Given that global equity valuations are currently at all-time highs, it is very likely that in the coming years the change, respectively the dynamics of equity valuations will contribute negatively to the total equity return, because within the mean-reversion process equity valuations should begin to slowly and gradually decline and approach the historical average, respectively the equilibrium fundamentally justified levels.

Of course, no one can time financial markets exactly, so it is quite possible that valuations will still continue to grow for some time to come.

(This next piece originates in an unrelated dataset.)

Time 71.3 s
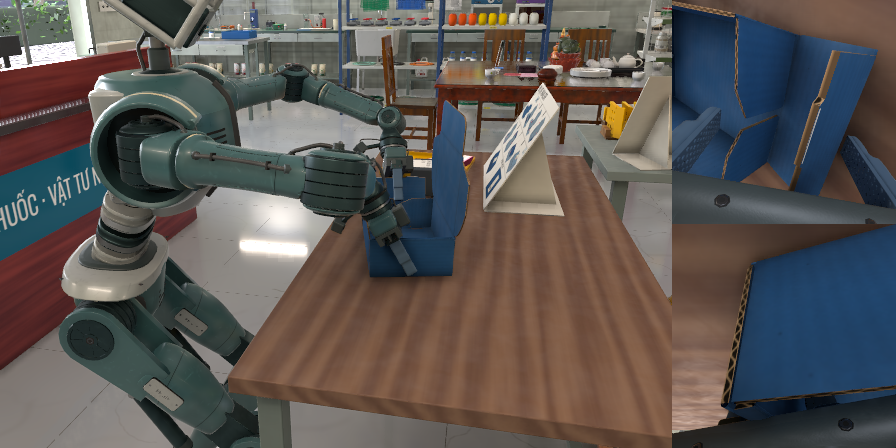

After all, I am also somewhat inclined to believe that equilibrium valuations are now slightly higher than in the past, due to the record low interest rates and the still unprecedented quantitative easing of key central banks.

On the other hand, I believe that the current global equity valuations, according to my global valuation Z-Score at almost three standard deviations above long-term historical averages, shot upwards too much, to levels that even continued quantitative easing cannot justify.

However, it should also be noted that record valuations are not in themselves a negative catalyst for a major equity correction. Looking at history, the negative catalyst for large equity corrections has usually been the beginning of monetary policies tightening. And with the US Fed clearly indicating that key interest rates will not rise until at least 2024, this negative catalyst is unlikely to materialize in the coming quarters.

In any case, it is clear that record valuations for the coming years imply significantly below-average expected annual returns. Investors will have to admit this fact. I don't think this time will be different.
Michal Stupavský
Investment Strategist at Conseq Investment Management, a.s.